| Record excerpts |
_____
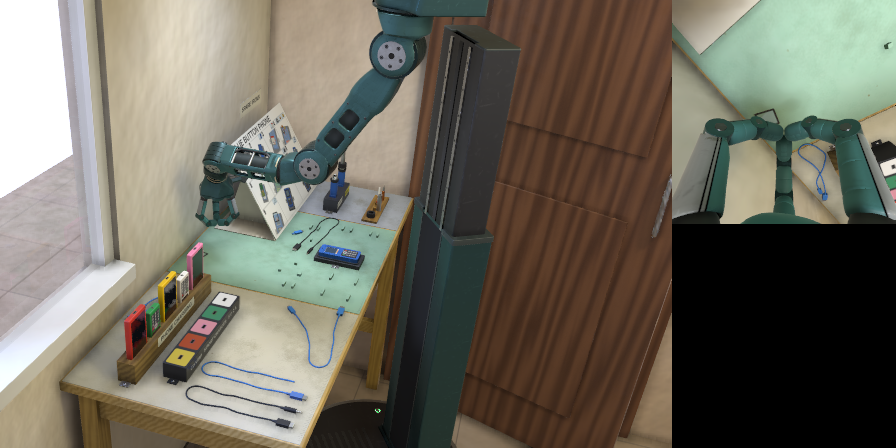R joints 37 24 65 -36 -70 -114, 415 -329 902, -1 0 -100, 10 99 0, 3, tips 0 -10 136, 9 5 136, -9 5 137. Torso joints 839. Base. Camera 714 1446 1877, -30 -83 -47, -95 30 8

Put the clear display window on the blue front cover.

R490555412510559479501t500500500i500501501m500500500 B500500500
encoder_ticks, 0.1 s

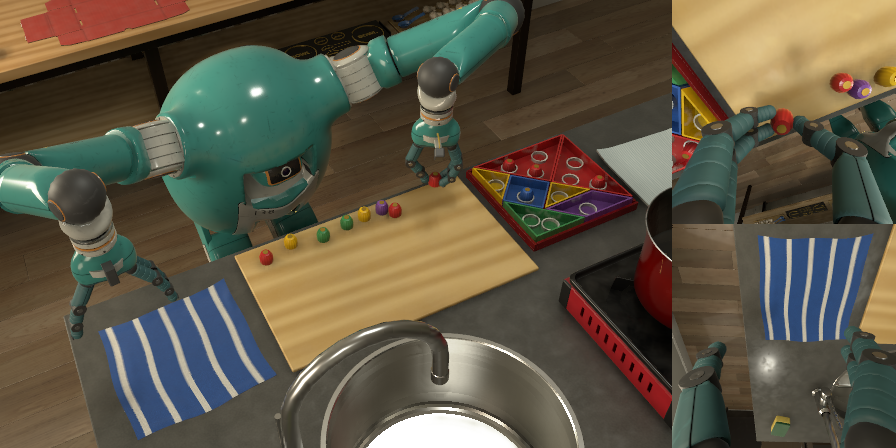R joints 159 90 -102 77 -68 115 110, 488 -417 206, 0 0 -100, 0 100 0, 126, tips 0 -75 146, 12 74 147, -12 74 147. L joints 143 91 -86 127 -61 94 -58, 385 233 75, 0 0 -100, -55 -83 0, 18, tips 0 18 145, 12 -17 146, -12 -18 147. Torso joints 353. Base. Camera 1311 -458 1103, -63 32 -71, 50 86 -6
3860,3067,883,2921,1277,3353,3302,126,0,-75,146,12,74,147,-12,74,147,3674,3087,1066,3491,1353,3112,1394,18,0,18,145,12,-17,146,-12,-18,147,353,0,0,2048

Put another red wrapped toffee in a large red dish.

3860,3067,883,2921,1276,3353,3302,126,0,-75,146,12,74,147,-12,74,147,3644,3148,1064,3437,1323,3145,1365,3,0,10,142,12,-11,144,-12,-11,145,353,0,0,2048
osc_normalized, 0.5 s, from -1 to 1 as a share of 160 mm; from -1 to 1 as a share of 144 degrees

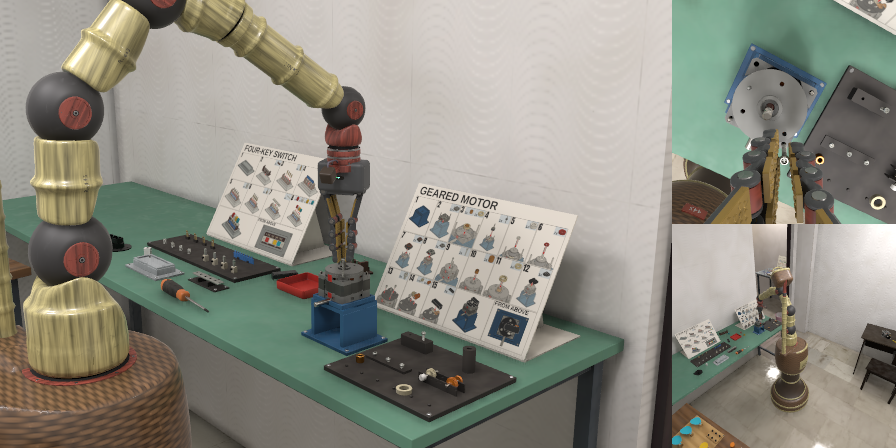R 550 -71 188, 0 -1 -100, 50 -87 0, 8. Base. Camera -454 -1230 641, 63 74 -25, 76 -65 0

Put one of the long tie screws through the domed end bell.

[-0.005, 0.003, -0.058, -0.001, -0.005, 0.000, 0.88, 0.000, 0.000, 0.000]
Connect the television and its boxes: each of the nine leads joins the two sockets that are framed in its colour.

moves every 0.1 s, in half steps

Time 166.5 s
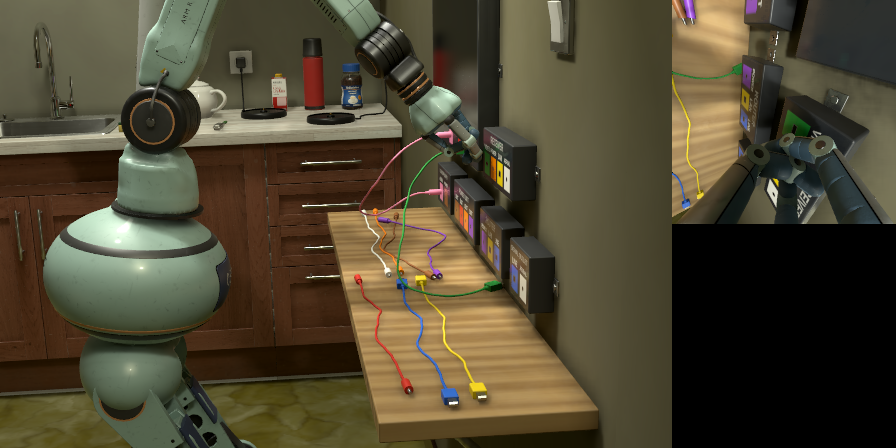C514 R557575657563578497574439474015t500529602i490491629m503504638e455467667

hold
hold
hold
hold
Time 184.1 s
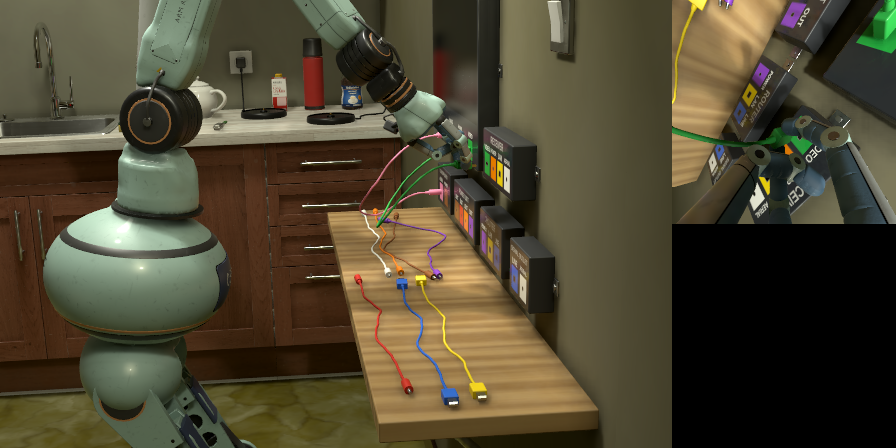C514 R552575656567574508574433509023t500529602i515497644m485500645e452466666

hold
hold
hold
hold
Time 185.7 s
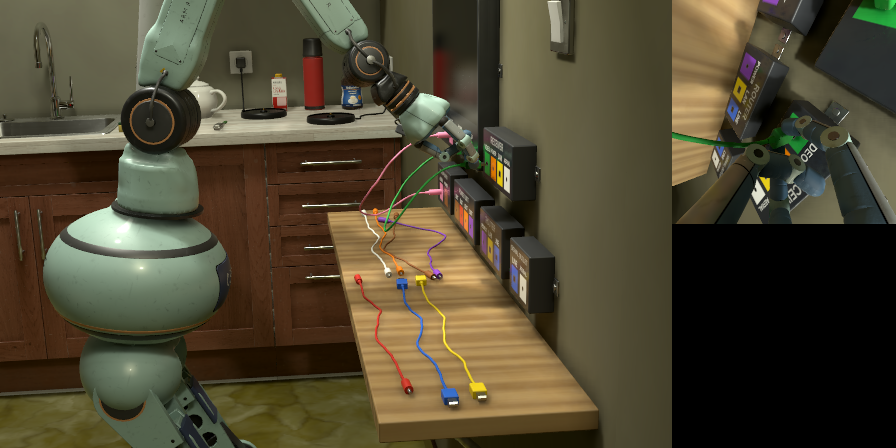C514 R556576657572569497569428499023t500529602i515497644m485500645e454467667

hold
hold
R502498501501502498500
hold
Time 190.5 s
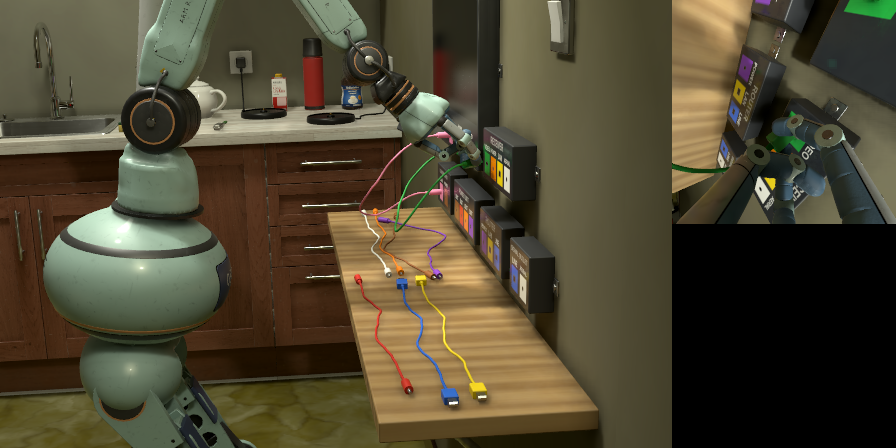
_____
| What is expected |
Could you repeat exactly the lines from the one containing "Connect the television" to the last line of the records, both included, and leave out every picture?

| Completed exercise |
Connect the television and its boxes: each of the nine leads joins the two sockets that are framed in its colour.

moves every 0.1 s, in half steps

Time 166.5 s
C514 R557575657563578497574439474015t500529602i490491629m503504638e455467667

hold
hold
hold
hold
Time 184.1 s
C514 R552575656567574508574433509023t500529602i515497644m485500645e452466666

hold
hold
hold
hold
Time 185.7 s
C514 R556576657572569497569428499023t500529602i515497644m485500645e454467667

hold
hold
R502498501501502498500
hold
Time 190.5 s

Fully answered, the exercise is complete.